The fish Kiev, on the special's menu for that day, was a testament to the kitchen's inherent knowledge of the versatility of fish. Treated almost exactly like the chicken iteration of the famous dish, this was a flaky fillet packed to the rafters with a herby, garlicky sauce then rolled in breadcrumbs and fried until golden. Served with a crisp, spring-inspired courgette salad, it was a masterclass in elevating the simplicity of fish, without overpowering its delicacy. The seaweed butter potatoes, meanwhile, took the humble carbohydrate to new heights. Adding just a thimble-sized dose of sea salt and a hit of umami, they were soft-boiled, buttery and the perfect accompaniment to the seafood-heavy meal.
Bentley's knows what it's doing and it does it right. The food was largely an overwhelming hit, and the environment speaks to a certain sense of understanding of what people expect when they dine here. Service is friendly, formal when necessary, but familiar to the clientele who welcome it.
The Times' Giles Coren loves every mouthful at French celebrity chef Cyril Lignac's Bar des Prés in London…
I ordered blind with a swirling pin over the various needy headings ("Land & sea", "Raw & marinated") and was rewarded with a procession of brightly coloured, sharply accented, beautifully fresh and precisely plated European variations on Japanese themes, and vice versa.
First up was seared chutoro (five pieces for £21): "Voilà, bish, bosh," said my guy. Actually, he didn't. He was a very elegant and lovely Frenchman and the dish was fantastic. Yellowtail maki rolls (£9 for six) were followed by a wondrous riff on nigiri sushi, with gorgeous salmon draped over rice that had been fried into crispy, sticky little fingers (five for £16) and then fresh little spring rolls of king crab with cubes of mango and flecks of mint rolled in lettuce (seven slices for £20).
There was an escalope of breaded volailles des Landes (£26) – a St Germain riff on katsu with a sriracha mayonnaise – and a somewhat underpowered and dainty take on Nobu's famous old black cod in miso (£39). But I've not eaten cod in miso in two years, thanks to lockdown, and even a slightly disappointing cod in miso is better than no cod in miso at all.

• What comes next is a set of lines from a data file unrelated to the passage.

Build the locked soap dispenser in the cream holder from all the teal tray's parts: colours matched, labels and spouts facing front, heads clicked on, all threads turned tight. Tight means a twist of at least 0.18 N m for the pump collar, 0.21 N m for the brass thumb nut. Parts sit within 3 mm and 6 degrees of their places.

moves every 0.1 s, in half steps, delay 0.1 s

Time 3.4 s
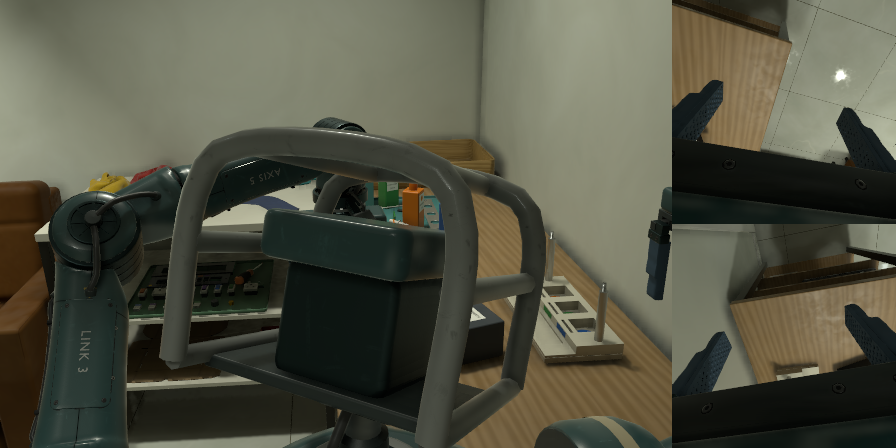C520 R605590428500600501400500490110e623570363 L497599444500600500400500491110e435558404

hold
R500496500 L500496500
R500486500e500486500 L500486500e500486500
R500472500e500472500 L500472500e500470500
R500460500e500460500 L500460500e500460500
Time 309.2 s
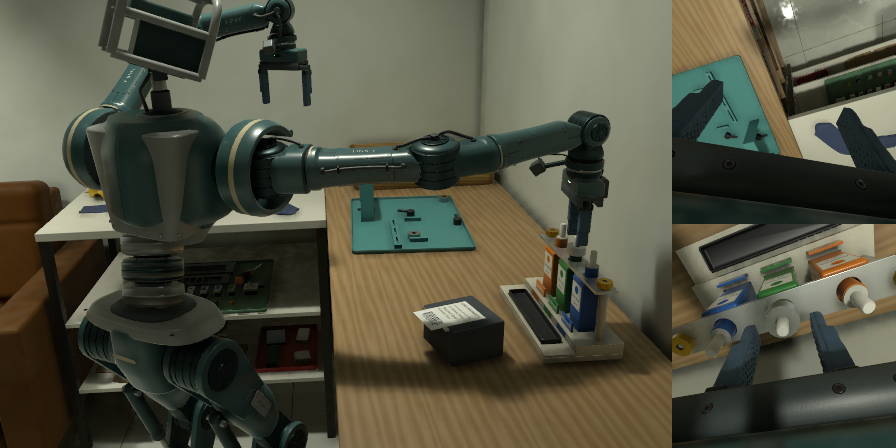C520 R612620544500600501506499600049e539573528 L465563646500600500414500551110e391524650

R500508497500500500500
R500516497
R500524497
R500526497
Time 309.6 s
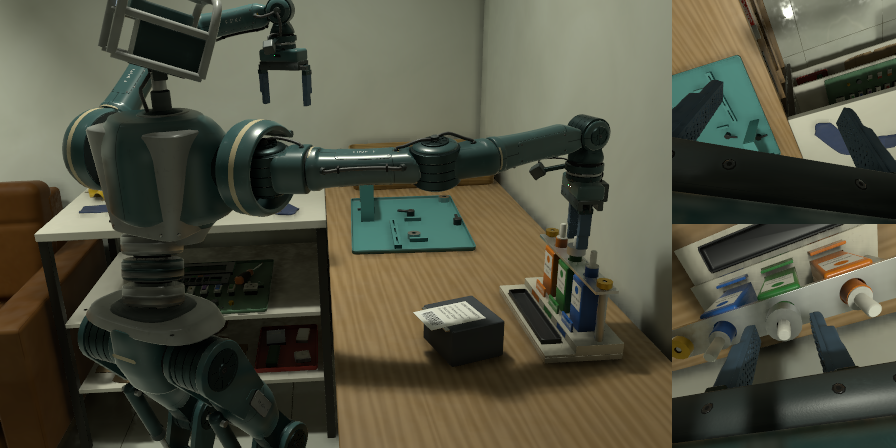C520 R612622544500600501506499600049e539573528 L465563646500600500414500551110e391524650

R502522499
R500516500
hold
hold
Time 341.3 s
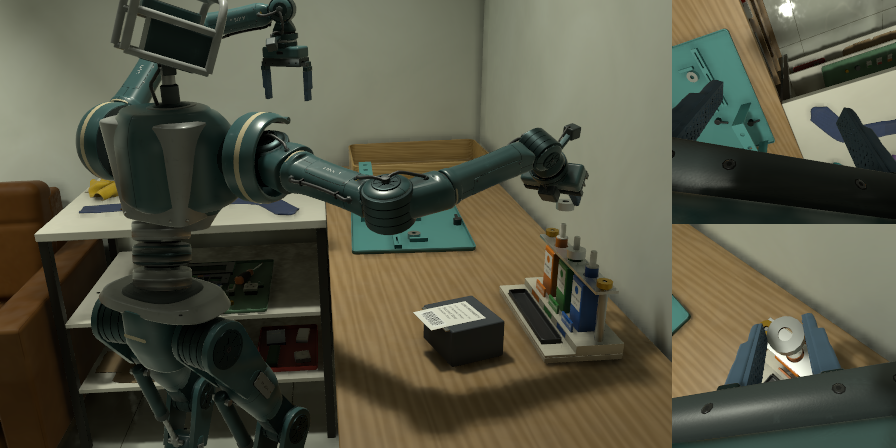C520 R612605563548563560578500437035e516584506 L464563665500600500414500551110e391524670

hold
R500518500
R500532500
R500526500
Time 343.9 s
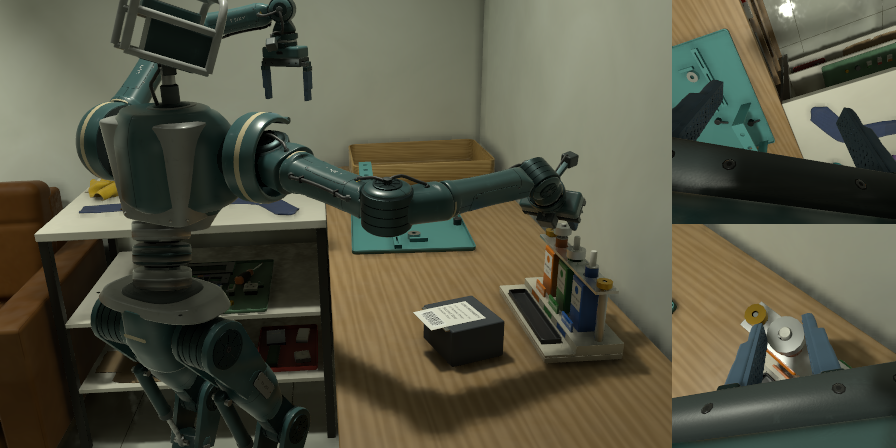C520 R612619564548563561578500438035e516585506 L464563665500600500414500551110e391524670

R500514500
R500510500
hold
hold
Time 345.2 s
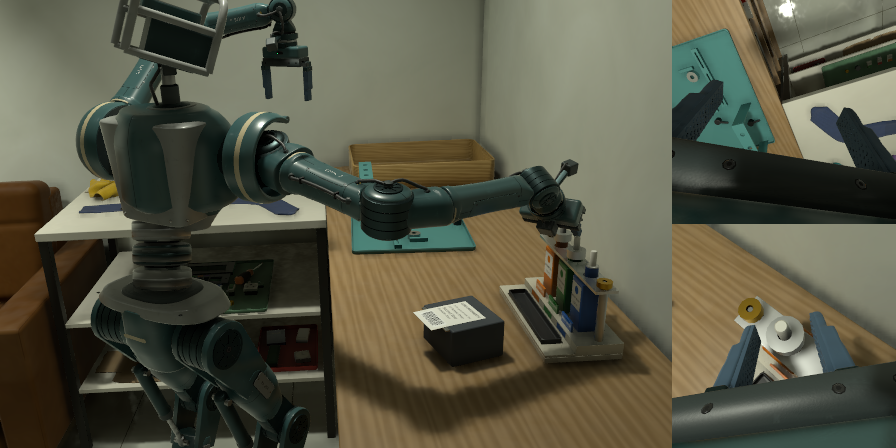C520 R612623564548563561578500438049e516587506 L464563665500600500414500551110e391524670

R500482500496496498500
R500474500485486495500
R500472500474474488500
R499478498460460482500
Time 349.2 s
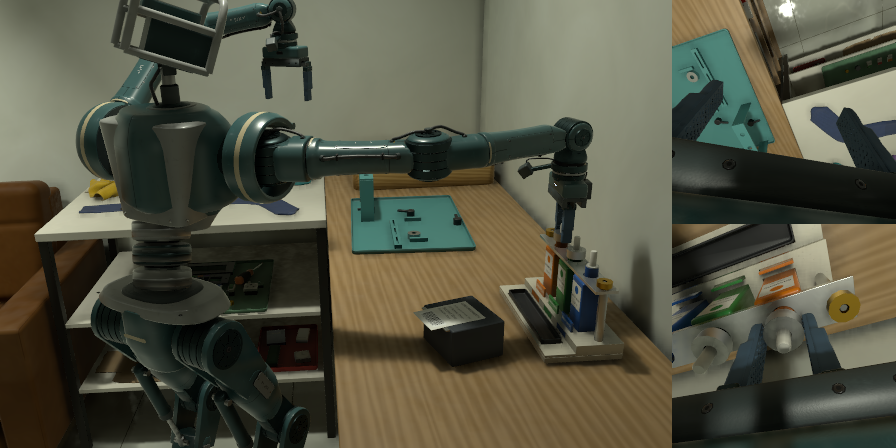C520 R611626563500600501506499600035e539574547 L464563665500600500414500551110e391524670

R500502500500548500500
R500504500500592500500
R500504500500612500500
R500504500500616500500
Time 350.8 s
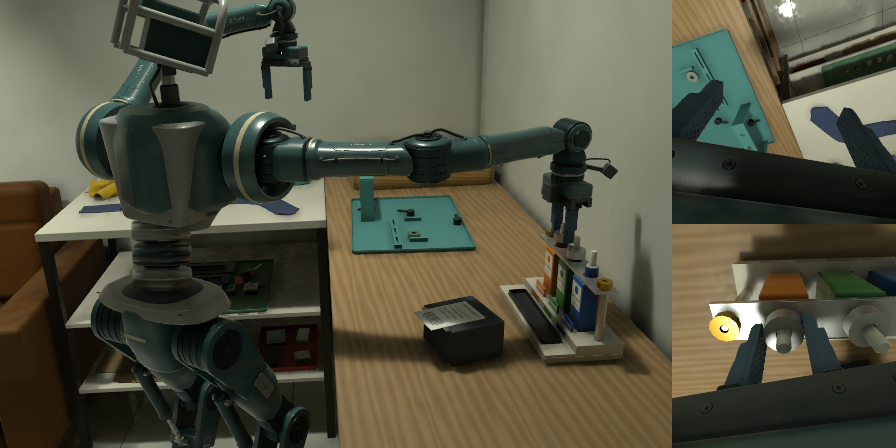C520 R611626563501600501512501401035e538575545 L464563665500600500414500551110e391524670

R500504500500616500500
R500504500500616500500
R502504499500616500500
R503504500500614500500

Score: cooking: 8/10, service: 8/10, Cyril: 9/10; total: 8.33/10
… while the London Evening Standard's David Ellis finds little new at Bar des Prés in London, even though there's much to enjoy
Bar des Prés may be Paris-born, but it's definitely a mostly Japanese restaurant, with the roll-call of hits that do the rounds in this part of town: sashimi, sushi and maki, lobster salad, crab with avocado. They insist it's "Franco/East Asian" and while unnecessary French descriptions do run through the menu as an attempted persuasive – "Black cod caramélisé au miso" – it feels as if Lignac was one step away from calling the place "Le Sushi" and hoping to get away with it.
While normally a menu left unexplained is a bullet dodged, here I could have done with a hand; with frightening prices and little idea of how much to have, I wasn't sure if we'd go hungry or I'd have to call the bank to extend my limit.
There's lots to enjoy – tight rolls of icy, delicate yellowtail carpaccio given life by an almighty tang of homemade soy sauce, say, or hot chunks of mildly spiced prawns that had a regrettably regurgitated look but turned out to be comforting, fleshy bites (really, I wanted them piled high to snack on).
Dover sole sat in a foaming blanket of broth, the red chillies adding a much-needed thwack of heat; beef satay was rightly cooked only in passing and given a flash of bright citrus from a smart squirt of lime. Lignac's vanilla mashed potatoes, on the other hand? A signature, apparently. One that could scribble his reputation away: it brought to mind microwaved Carte D'Or.